Function GetCharCountLoop(doc As Word.Document, char As String) As Long
Dim i As Long
Dim CharCount As Long

With doc.Content.Characters
    For i = 1 To .Count
        If .Item(i) = char Then
            CharCount = CharCount + 1
        End If
    Next i
End With
GetCharCountLoop = CharCount
End Function

Function GetCharCountFind(doc As Word.Document, char As String) As Long
Dim i As Long
Dim CharCount As Long

With doc.Content.Find
    Do While .Execute(FindText:=char, Forward:=True, MatchWholeWord:=False, MatchCase:=True) = True
        CharCount = CharCount + 1
    Loop
    GetCharCountFind = CharCount
End With
End Function

Function GetCharCountString(doc As Word.Document, char As String) As Long
Dim chars As String
Dim i As Long
Dim CharCount As Long

chars = doc.Content
For i = 1 To Len(chars)
    If Mid$(chars, i, 1) = char Then
            CharCount = CharCount + 1
        End If
    Next i
GetCharCountString = CharCount
End Function

Function GetCharCountRegex(doc As Word.Document, char As String) As Long
Dim chars As String
Dim CharCount As Long
Dim objRegExp As Object

chars = doc.Content
Set objRegExp = CreateObject("VBScript.RegExp")
With objRegExp
    .Pattern = char
    .IgnoreCase = False
    .Global = True
    CharCount = .Execute(chars).Count
End With
GetCharCountRegex = CharCount
End Function

I then tested them using this sub, running a single loop:

Sub TimeMethods()
Dim char As String
Dim CharCount As Long
Dim LoopCounter As Long
Dim NumLoops As Long
Dim StartTime As Double

char = "a"
NumLoops = 1

StartTime = Timer
For LoopCounter = 1 To NumLoops
CharCount = GetCharCountLoop(ActiveDocument, char)
Next LoopCounter
Debug.Print CharCount
Debug.Print Timer - StartTime

StartTime = Timer
For LoopCounter = 1 To NumLoops
CharCount = GetCharCountFind(ActiveDocument, char)
Next LoopCounter
Debug.Print CharCount
Debug.Print Timer - StartTime

StartTime = Timer
For LoopCounter = 1 To NumLoops
CharCount = GetCharCountString(ActiveDocument, char)
Next LoopCounter
Debug.Print CharCount
Debug.Print Timer - StartTime

StartTime = Timer
For LoopCounter = 1 To NumLoops
CharCount = GetCharCountRegex(ActiveDocument, char)
Next LoopCounter
Debug.Print CharCount
Debug.Print Timer - StartTime

End Sub

The results are dramatic:

GetCharCountLoop - 514.3046875 seconds

GetCharCountFind - 0.5859375 seconds

GetCharCountString - 0.015625 seconds

GetCharCountRegex - 0.015625 seconds

I dropped GetCharCountLoop from the running and ran the other three 100 times.

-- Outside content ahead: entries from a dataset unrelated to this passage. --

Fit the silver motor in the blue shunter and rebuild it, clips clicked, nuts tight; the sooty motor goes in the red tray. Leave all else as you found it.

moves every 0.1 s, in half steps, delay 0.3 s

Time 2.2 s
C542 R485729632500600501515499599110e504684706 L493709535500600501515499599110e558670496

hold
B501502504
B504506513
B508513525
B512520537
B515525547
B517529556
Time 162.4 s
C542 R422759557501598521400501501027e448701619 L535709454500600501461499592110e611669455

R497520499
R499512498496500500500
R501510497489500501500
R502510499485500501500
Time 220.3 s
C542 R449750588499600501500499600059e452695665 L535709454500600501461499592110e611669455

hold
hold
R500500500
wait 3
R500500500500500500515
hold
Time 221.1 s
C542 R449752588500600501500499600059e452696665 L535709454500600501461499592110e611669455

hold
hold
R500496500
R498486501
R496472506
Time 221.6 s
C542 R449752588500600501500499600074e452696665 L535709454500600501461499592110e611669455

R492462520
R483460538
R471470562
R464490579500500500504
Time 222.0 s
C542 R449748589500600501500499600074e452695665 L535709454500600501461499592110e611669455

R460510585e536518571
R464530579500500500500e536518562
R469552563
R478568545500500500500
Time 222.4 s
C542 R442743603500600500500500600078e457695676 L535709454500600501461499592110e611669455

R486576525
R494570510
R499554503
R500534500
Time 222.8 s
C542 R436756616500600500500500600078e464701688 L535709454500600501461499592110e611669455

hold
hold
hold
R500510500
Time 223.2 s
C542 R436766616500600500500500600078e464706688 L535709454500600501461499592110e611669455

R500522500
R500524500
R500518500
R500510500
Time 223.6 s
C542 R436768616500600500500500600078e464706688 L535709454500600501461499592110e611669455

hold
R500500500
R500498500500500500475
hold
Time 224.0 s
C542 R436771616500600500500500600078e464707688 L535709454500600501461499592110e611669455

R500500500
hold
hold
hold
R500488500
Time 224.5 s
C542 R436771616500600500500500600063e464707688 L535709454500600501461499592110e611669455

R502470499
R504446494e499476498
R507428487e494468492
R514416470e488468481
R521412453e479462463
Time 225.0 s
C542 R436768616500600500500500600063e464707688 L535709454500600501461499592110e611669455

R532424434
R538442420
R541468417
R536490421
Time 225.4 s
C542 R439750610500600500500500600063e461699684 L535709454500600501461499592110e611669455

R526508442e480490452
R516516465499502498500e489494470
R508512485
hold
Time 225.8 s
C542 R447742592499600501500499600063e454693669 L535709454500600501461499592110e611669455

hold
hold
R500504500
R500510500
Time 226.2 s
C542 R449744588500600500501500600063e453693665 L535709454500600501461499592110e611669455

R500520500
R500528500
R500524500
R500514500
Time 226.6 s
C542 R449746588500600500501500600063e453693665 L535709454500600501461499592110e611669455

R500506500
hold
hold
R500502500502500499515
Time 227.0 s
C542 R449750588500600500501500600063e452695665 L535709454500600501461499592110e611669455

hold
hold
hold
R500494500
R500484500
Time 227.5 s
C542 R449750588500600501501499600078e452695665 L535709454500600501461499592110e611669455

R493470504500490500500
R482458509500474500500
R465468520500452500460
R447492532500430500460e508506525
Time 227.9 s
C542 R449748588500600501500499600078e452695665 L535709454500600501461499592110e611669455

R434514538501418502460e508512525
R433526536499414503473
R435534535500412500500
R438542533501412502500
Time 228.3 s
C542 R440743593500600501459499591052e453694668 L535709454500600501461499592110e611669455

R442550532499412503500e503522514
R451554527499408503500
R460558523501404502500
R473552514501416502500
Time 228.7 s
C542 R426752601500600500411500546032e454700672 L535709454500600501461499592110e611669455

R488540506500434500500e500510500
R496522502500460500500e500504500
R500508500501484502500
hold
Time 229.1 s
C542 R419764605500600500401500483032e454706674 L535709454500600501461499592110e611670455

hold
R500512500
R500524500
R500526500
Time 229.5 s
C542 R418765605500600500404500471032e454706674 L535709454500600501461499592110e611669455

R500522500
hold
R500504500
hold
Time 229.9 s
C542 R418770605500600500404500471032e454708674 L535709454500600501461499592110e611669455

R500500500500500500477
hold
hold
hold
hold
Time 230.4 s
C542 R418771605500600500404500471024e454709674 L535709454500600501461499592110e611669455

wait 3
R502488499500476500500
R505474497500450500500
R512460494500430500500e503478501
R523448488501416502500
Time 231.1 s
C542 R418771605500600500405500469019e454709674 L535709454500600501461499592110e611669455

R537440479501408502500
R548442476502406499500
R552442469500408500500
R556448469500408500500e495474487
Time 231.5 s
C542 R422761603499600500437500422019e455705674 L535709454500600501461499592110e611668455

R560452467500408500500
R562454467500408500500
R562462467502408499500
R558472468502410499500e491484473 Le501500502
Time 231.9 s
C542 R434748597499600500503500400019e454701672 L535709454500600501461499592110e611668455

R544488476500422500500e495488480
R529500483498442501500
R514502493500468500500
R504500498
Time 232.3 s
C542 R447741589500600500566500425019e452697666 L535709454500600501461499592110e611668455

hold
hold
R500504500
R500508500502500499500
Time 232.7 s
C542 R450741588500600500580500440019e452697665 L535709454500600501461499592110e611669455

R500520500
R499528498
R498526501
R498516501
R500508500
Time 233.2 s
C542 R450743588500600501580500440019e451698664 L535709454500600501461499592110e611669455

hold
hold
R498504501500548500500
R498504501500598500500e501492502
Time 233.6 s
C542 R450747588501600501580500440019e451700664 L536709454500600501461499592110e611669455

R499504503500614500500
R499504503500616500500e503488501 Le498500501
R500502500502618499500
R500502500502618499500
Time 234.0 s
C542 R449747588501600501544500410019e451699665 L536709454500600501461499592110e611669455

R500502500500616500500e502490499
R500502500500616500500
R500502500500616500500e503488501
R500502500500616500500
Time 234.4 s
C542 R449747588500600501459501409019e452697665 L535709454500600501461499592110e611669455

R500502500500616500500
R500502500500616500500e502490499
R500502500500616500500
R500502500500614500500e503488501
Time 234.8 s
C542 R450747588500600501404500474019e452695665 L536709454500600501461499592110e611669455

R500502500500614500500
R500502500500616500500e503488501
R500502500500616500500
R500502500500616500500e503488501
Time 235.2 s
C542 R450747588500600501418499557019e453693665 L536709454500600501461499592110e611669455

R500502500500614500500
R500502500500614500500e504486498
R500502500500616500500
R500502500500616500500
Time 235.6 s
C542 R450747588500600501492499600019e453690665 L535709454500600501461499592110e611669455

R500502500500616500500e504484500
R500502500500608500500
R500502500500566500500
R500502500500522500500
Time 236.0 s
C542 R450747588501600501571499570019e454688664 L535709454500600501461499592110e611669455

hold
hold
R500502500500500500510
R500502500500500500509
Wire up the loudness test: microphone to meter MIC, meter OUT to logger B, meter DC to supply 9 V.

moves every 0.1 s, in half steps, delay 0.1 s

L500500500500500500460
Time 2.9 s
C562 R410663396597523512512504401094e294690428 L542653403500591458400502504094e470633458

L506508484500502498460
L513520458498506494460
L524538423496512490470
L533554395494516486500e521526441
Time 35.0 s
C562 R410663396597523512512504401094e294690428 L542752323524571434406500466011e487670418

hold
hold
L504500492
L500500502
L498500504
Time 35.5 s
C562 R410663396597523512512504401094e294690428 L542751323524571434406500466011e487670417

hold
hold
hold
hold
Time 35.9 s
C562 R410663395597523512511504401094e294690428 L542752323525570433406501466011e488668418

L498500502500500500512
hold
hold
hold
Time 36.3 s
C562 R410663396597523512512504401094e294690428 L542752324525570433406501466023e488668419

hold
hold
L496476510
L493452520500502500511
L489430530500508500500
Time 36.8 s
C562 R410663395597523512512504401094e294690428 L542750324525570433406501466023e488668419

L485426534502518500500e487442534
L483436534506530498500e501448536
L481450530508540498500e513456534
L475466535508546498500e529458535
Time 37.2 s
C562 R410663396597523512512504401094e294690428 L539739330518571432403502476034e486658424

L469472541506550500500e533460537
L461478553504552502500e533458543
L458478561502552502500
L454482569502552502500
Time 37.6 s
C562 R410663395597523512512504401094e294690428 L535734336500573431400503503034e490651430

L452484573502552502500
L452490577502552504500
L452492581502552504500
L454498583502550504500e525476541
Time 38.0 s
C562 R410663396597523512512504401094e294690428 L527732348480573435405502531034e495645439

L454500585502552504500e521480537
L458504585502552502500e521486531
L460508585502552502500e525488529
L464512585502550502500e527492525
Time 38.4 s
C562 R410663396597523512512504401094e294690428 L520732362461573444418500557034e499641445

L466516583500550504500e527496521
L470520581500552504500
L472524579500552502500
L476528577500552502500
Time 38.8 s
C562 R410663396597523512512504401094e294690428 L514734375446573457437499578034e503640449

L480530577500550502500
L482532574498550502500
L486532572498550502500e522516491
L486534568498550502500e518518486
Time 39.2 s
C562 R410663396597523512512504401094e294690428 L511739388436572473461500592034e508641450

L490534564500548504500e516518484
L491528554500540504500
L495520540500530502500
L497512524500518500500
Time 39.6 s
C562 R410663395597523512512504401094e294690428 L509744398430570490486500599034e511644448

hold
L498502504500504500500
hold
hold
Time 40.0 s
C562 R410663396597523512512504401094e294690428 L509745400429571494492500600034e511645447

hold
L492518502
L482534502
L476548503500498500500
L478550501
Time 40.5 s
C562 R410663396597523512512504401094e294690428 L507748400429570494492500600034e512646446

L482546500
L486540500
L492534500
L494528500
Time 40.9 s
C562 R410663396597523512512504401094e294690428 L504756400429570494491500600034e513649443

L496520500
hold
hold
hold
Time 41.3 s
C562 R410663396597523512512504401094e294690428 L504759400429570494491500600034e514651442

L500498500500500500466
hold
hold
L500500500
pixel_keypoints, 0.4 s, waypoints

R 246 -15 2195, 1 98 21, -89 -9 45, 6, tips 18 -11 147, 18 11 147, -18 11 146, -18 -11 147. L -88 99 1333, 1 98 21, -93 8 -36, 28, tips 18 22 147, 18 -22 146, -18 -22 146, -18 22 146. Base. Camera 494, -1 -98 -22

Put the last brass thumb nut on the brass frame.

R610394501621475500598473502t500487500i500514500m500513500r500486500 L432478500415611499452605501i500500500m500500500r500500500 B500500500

According to this rudimentary timing, stuffing the contents into a string and counting, or using a regular expression, are almost 50 times faster than the Find method:

GetCharCountFind - 30.984375 seconds

GetCharCountString - 0.6328125 seconds

GetCharCountRegex - 0.578125 seconds

Note that the slowness of the first method, looping through each character is most evident with longer docs. In my initial testing - a file with just a few words - it was only twice as slow as the Find method.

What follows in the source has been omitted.